Worse, to prevent flooding of farms and towns south of the lake, the district just pumped water from canals back into the lake for four days. The effect was to put more pollution into the lake, making the discharges even dirtier. It was only the ninth back-pumping since 2008. Four of those came after tropical storms.
Florida faces a frustrating paradox in trying to restore the Everglades water system that begins with the Kissimmee River headwaters south of Orlando and ends at Florida Bay. There is too much freshwater where we don't need it — flowing untreated into the lake — and too little where we need it — flowing clean into the bay.
Though the state has spent much on Everglades restoration, the state must spend much more to restore the system. Some immediate and longer-term help can come from the Legislature.
Citing the discharges, Sen. Joe Negron, R-Stuart, asked for $7.5 million that would increase areas for storing and filtering water before it flows into the lake. Despite opposition from key senators, Negron is likely to prevail since he's set to be Senate president next year.
That one-time money would help, but Negron is sponsoring another bill that would help even more. Senate Bill 1168 would allocate as much as $200 million through 2024 toward the state-federal Comprehensive Everglades Restoration Plan. The money would come from Amendment 1 funding.
Negron's co-sponsor is Sen. Lizbeth Benacquisto, R-Fort Myers. Her district includes the Caloosahatchee River, which is getting nearly 6 billion gallons of discharges per day, roughly 1 billion more than the St. Lucie River. Rep. Gayle Harrell, who also represents the Treasure Coast, is the House sponsor.
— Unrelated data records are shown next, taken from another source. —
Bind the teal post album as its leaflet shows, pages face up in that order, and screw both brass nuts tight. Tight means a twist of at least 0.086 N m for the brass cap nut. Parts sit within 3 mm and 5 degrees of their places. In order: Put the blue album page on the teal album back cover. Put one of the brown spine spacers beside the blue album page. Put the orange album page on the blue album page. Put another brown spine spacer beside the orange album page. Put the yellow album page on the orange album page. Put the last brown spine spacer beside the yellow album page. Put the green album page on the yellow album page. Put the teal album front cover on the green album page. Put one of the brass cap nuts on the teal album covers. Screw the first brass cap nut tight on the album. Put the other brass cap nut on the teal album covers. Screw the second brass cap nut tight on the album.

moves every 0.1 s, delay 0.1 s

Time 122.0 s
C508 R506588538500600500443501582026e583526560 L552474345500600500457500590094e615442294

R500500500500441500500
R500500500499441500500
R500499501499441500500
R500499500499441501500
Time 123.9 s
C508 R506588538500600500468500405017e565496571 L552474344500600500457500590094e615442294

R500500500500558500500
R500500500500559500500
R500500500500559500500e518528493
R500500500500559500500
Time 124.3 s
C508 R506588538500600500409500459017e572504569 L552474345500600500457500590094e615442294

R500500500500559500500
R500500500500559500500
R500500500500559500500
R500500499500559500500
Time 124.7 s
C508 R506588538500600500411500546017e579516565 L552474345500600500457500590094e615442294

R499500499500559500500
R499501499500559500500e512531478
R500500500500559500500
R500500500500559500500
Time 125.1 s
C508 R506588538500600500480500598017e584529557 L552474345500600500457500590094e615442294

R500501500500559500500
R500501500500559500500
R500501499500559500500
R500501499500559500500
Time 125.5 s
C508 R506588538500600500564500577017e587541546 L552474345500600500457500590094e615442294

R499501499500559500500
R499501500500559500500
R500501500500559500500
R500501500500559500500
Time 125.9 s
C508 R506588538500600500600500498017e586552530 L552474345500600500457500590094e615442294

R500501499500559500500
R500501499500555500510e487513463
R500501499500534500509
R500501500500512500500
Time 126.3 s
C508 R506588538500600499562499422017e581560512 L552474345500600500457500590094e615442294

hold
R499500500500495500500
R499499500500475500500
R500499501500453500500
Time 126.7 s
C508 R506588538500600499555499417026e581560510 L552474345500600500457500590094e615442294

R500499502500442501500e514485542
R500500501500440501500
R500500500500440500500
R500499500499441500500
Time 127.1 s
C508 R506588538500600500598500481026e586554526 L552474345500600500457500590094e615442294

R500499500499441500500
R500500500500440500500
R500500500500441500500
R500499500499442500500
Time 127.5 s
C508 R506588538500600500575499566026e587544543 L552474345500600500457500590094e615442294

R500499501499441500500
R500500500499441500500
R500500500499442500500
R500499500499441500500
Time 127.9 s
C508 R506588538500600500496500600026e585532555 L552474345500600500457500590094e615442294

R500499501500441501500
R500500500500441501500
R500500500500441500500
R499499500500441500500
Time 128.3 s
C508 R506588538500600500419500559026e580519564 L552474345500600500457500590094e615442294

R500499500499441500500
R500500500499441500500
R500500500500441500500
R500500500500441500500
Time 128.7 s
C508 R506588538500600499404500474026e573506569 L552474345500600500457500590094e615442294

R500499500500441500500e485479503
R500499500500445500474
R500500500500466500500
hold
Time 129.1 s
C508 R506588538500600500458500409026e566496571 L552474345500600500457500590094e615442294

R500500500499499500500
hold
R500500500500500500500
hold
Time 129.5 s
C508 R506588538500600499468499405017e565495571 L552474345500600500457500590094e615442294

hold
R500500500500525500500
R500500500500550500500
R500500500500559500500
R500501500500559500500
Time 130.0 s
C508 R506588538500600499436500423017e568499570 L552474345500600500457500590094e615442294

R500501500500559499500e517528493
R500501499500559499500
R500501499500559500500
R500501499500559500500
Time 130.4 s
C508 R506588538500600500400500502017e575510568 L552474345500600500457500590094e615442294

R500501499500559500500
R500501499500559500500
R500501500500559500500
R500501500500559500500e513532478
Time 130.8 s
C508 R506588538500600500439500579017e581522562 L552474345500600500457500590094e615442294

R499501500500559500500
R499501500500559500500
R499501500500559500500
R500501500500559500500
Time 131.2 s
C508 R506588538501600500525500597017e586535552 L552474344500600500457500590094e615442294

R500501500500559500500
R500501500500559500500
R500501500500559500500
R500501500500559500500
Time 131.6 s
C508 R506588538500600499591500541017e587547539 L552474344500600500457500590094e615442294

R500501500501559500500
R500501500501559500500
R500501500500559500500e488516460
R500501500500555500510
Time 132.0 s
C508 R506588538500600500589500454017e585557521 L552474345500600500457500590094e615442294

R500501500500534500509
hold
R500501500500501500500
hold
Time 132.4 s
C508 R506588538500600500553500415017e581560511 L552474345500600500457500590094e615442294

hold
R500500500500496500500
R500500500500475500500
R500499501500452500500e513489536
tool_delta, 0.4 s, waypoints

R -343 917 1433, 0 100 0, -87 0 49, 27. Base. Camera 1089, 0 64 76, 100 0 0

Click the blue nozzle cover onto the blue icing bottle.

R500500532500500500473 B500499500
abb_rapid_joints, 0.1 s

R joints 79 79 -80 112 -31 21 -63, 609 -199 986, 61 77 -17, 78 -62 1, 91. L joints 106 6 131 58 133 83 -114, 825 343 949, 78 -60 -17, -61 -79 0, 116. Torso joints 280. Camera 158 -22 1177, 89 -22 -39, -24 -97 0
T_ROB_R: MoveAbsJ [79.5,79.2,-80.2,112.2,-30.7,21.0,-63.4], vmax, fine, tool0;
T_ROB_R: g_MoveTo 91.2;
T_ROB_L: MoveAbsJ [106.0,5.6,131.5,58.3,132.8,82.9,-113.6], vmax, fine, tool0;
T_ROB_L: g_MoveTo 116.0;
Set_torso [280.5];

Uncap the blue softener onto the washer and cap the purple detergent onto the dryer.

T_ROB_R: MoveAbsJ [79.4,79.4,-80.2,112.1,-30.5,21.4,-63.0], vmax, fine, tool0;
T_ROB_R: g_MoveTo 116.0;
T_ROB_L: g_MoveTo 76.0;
On Tuesday, the Senate Environmental Preservation and Conservation Committee will hear Negron's legislation. Chairman Charlie Dean, R-Inverness, wants more money to help the freshwater springs in his north-central Florida district. Environmental advocates are urging a compromise that preserves the Everglades money.
On Friday, Negron told the Sun Sentinel Editorial Board that he expects to reach that compromise. "I believe that we will find some Amendment 1 money for springs," Negron said. "The bill is a work in progress, and we have to work out the distribution formula." The emergency money would expand from 300 acres to 4,000 acres a successful water storage project on a Martin County farm. Negron said the site could hold 30 billion gallons of water.
That's about a week's worth of discharges at the current rate. Negron acknowledged that the project is just one of many needed to prevent assaults on the St. Lucie. Still, he is "optimistic long-term," and he may be right — if the Legislature and Congress keep the money coming. New legislation would automatically authorize — though not fund — Everglades restoration projects the U.S. Corps of Engineers considers ready in the next five years.
Construction soon will be complete on the A-1 reservoir in western Palm Beach County that can hold 60,000 acre feet of excess rainfall. Groundbreaking looms for a reservoir that would divert polluted water from the Caloosahatchee River. Construction has begun on a similar reservoir in Martin County. Negron said the work will take about six years.
So there is progress since the last St. Lucie River emergency in mid-2013. Audubon of Florida Director Eric Draper, however, makes the right point when he says, "The water system in South Florida is geared around the Everglades Agricultural Area, and we have to talk about that."
Correct. Beyond the money, if the state's new water policy doesn't force farmers to adequately clean water flowing off their fields, these emergencies — and the resultant damage — are inevitable.